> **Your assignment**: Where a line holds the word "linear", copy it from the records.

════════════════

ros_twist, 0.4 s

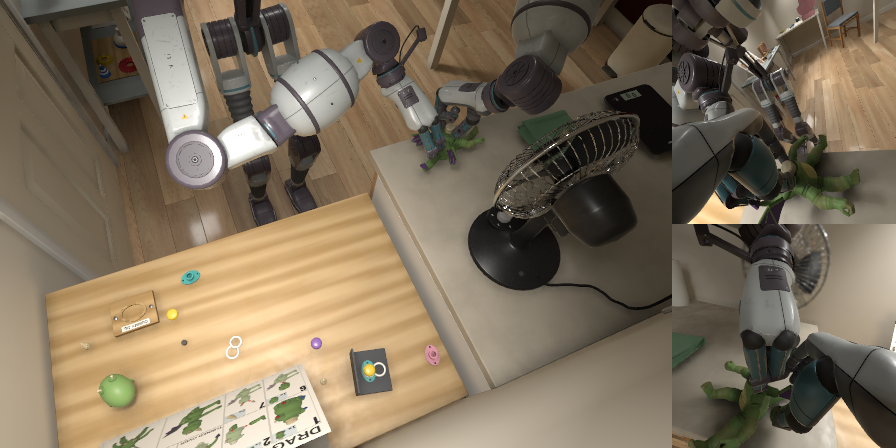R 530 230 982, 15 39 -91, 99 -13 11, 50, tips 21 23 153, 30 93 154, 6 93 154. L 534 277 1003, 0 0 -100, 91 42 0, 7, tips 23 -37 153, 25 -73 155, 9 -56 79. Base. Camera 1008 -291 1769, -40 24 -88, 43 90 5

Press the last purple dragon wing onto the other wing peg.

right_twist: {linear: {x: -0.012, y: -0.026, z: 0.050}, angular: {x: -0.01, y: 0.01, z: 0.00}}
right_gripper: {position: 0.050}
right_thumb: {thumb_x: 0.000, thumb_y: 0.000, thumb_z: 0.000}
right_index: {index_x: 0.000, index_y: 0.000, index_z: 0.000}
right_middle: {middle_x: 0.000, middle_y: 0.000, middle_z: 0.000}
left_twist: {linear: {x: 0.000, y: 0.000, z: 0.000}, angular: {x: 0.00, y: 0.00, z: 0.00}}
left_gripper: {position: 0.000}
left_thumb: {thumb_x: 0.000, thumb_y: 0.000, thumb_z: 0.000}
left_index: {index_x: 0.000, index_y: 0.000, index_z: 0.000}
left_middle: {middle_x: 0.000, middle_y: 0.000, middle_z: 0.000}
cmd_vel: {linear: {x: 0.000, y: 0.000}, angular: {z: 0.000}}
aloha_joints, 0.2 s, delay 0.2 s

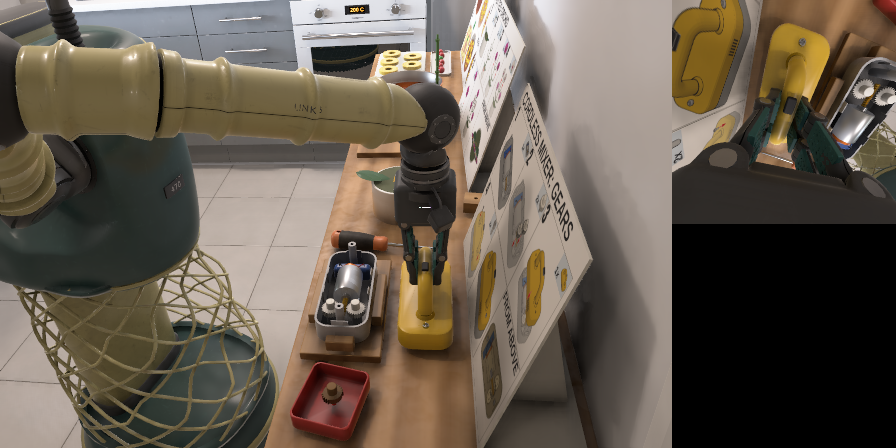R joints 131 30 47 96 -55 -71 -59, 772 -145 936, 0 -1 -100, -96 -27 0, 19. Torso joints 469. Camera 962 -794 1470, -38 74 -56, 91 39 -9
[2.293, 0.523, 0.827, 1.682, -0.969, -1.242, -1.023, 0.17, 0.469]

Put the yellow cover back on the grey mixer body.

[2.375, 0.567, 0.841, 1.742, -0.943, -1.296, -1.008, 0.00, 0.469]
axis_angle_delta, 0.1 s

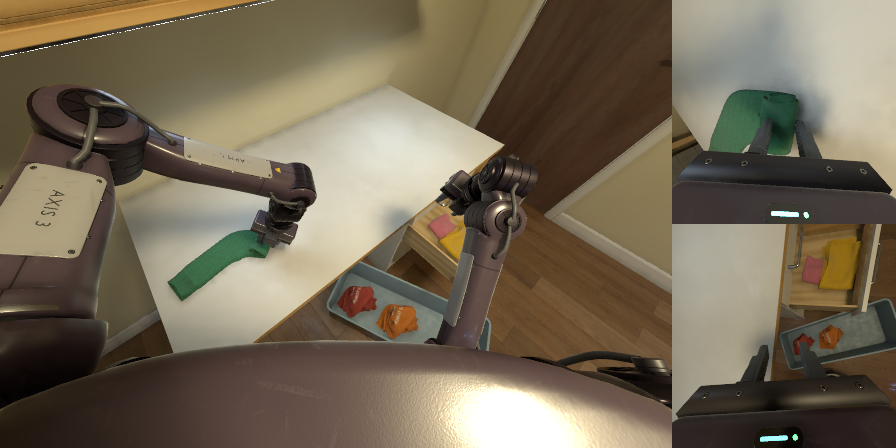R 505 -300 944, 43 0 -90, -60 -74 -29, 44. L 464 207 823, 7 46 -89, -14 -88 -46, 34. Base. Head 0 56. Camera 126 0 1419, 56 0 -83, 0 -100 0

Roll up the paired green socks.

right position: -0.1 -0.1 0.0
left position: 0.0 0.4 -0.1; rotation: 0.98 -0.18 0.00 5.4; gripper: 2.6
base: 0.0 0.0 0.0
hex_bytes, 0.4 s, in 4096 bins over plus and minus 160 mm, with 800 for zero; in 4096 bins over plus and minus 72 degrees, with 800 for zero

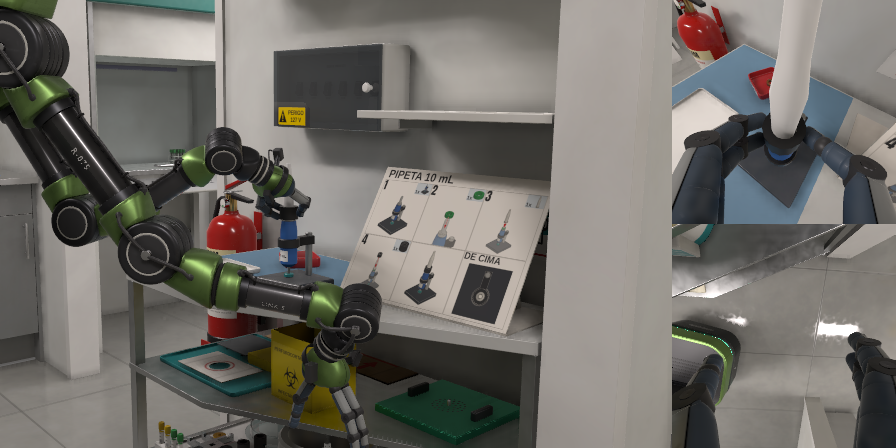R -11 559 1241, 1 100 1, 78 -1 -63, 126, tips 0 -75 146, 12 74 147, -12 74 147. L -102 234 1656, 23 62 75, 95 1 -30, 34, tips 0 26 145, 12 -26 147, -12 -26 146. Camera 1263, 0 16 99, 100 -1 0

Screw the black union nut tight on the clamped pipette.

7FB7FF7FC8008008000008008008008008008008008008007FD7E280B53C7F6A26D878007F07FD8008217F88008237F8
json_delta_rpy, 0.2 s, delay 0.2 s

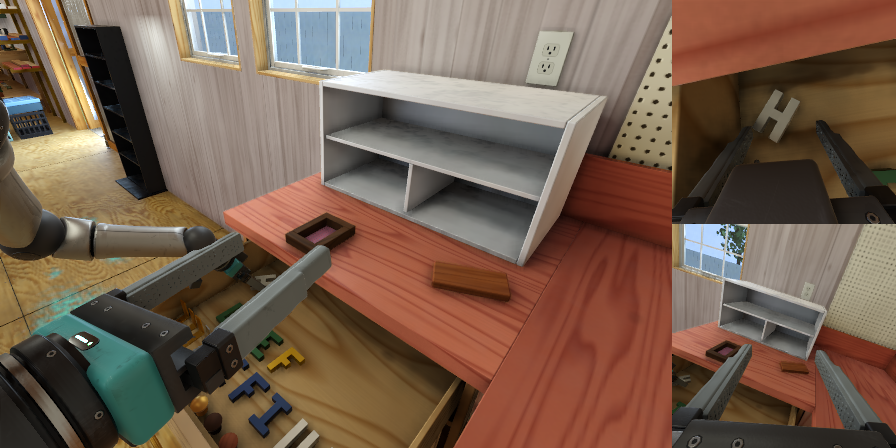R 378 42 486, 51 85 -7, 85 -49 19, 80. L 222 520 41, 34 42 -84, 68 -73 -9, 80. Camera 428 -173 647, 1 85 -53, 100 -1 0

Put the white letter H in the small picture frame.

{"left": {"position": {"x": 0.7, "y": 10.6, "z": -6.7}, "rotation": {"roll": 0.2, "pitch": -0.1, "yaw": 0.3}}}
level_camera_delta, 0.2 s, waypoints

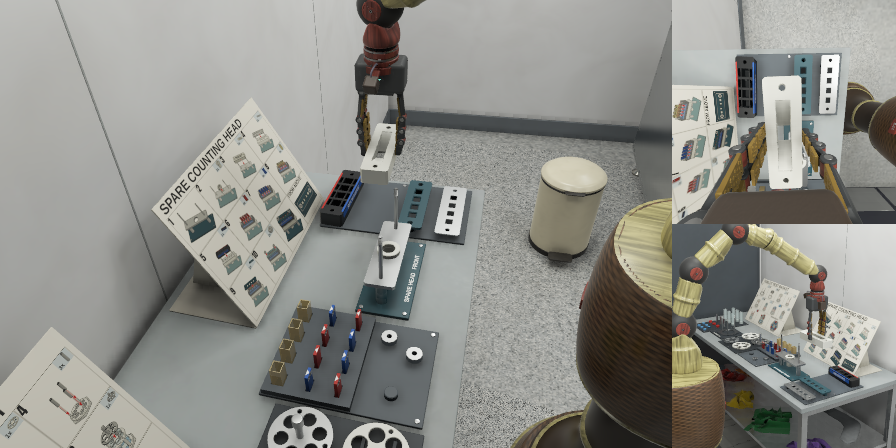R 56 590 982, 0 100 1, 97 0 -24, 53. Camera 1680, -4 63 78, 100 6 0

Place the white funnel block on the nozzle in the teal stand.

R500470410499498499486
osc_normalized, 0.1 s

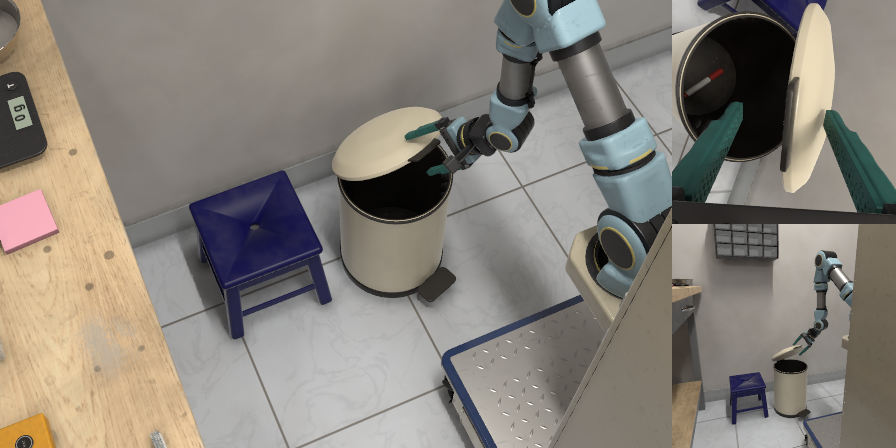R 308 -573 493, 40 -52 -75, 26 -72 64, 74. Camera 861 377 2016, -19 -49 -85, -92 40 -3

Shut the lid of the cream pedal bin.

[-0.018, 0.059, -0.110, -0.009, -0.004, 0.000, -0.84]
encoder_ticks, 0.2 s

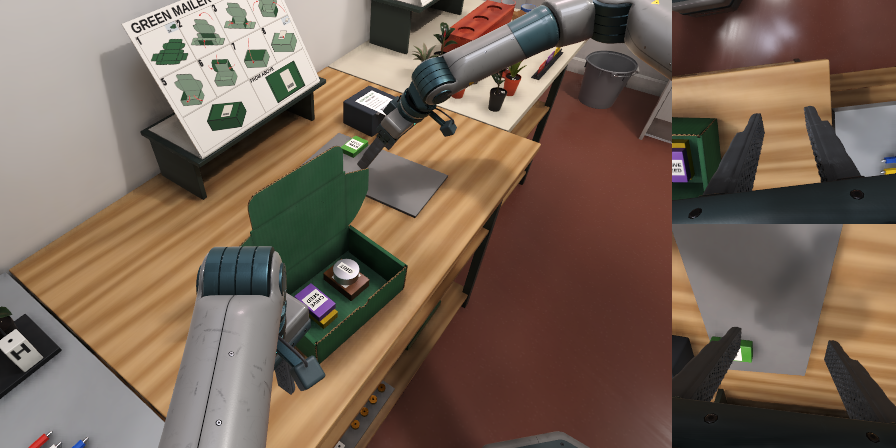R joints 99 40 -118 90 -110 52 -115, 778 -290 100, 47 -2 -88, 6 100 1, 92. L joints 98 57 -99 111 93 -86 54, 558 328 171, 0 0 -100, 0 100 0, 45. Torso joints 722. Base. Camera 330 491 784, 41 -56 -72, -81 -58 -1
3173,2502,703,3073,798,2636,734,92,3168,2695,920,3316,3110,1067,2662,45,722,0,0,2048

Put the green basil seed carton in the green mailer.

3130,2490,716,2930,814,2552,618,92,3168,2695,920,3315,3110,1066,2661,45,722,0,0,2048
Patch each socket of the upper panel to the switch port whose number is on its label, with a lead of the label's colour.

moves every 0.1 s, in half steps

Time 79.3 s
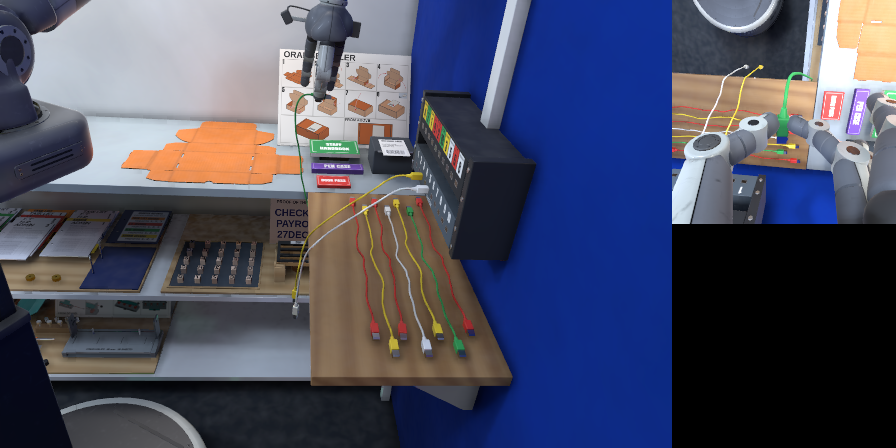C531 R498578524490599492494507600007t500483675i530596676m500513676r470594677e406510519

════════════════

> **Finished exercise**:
right_twist: {linear: {x: -0.012, y: -0.026, z: 0.050}, angular: {x: -0.01, y: 0.01, z: 0.00}}
left_twist: {linear: {x: 0.000, y: 0.000, z: 0.000}, angular: {x: 0.00, y: 0.00, z: 0.00}}
cmd_vel: {linear: {x: 0.000, y: 0.000}, angular: {z: 0.000}}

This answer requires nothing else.